Pubblichiamo una sintesi dell’intervento di Alphonse Borras, prete belga, canonista e teologo di fama, invitato dagli Assistenti di AC il 30 ottobre scorso al Centro Pastorale Ambrosiano di Seveso, per parlare della parrocchia, della sua attualità anche in un contesto epocale di cambiamento che per certi aspetti decreta la fine della “civiltà parrocchiale” dei secoli passati e provoca perciò un ripensamento del suo ruolo e del suo rapporto con la società e la vita delle persone.
La parrocchia, tuttora una carta vincente per l’evangelizzazione?
Parlo non tanto di evangelizzazione quanto di comunicazione del Vangelo, intesa come processo relazionale in cui il destinatario diventa interlocutore attivo. La Chiesa, fedele all’intuizione di Paolo VI – “La Chiesa si fa colloquio” – deve aprirsi al dialogo con la cultura contemporanea e lasciarsi trasformare da essa. La parrocchia è il luogo privilegiato di questa comunicazione, ma la sua forma tradizionale è oggi profondamente sfidata dal cambiamento epocale in corso.

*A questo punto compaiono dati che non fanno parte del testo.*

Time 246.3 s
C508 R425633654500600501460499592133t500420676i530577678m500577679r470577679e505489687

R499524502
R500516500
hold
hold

Storicamente, la parrocchia è stata “la Chiesa in questo luogo per tutto e per tutti”, legata a un territorio stabile e omogeneo in cui fede e vita quotidiana coincidevano. Oggi, la società pluralista, urbanizzata e digitalizzata ha dissolto tale unità: molti credenti vivono la fede in forme individuali o devozionali, mentre emergono i seekers, persone in ricerca di senso più che di appartenenza istituzionale. Le ristrutturazioni pastorali (unità, settori, collaborazioni) riflettono il tentativo di adattamento, ma rivelano anche la necessità di passare da una logica territoriale a una logica relazionale: la parrocchia è dove vivono e agiscono i battezzati.

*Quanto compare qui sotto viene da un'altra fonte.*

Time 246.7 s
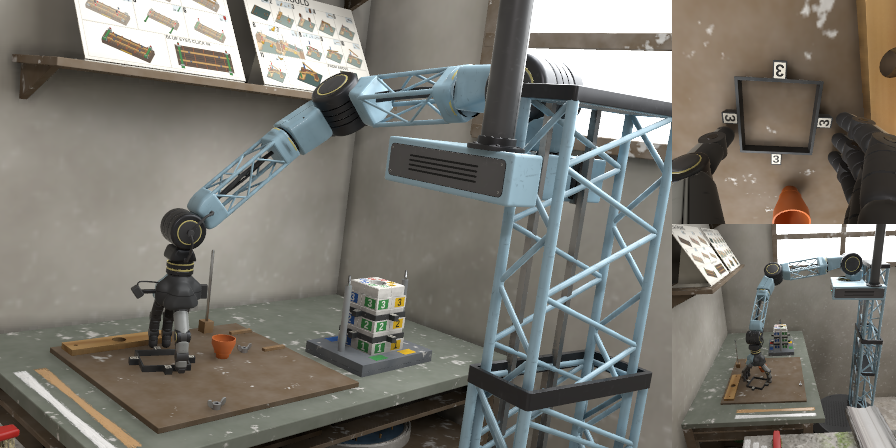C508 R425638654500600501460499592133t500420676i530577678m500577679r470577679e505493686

Nonostante la crisi, la parrocchia conserva tre grandi risorse:
- L’apertura universale, essendo comunità per tutti, non solo per i residenti ma anche per chi la sceglie liberamente.
- Il radicamento nel territorio, luogo di inculturazione della fede e di testimonianza locale.

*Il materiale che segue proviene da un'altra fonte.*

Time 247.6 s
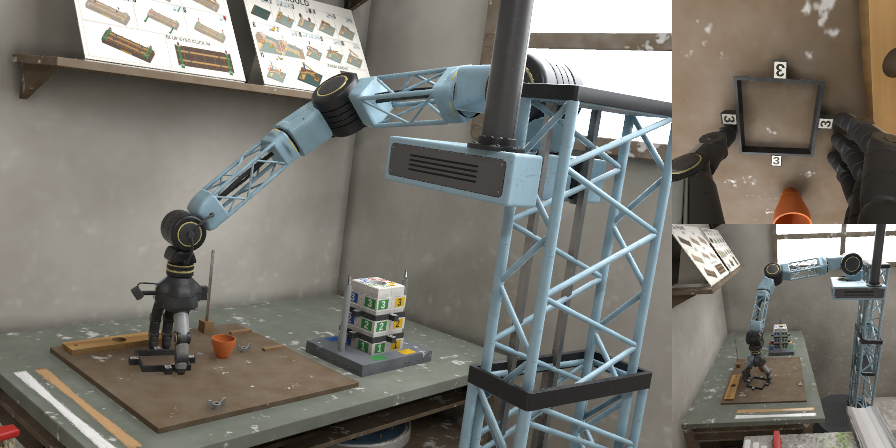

- La prossimità, oggi esercitata dai laici attraverso relazioni quotidiane e reti digitali che intrecciano legami di fede nel tessuto sociale e virtuale.
Tuttavia, la cultura digitale – simbolo del cambio di epoca – trasforma la percezione dello spazio, del tempo e delle relazioni, sostituendo la prossimità fisica con la connessione virtuale. Questo processo, insieme alla secolarizzazione e all’individualismo, genera una “parrocchia liquida”, segnata da appartenenze fluide e da tensioni tra partecipazione comunitaria e consumo religioso.
Il Sinodo del 2024 invita a vedere nel digitale un luogo profetico di missione, ma chiede anche discernimento: la parrocchia deve promuovere ascolto autentico, contemplazione del bello e preghiera, per riscoprire la profondità della persona e delle relazioni.
Una parrocchia “connessa” ma radicata, accogliente e mistagogica, potrà ancora essere una carta vincente per la comunicazione del Vangelo, si avventurerà su vie virtuali invitando però all’esperienza di una comunione interpersonale, traccia se non luogo di una comunione con più grande di sé o più intimo di sé. Ci vorrà solo un po’ di parrhesia, quella dello Spirito di Cristo.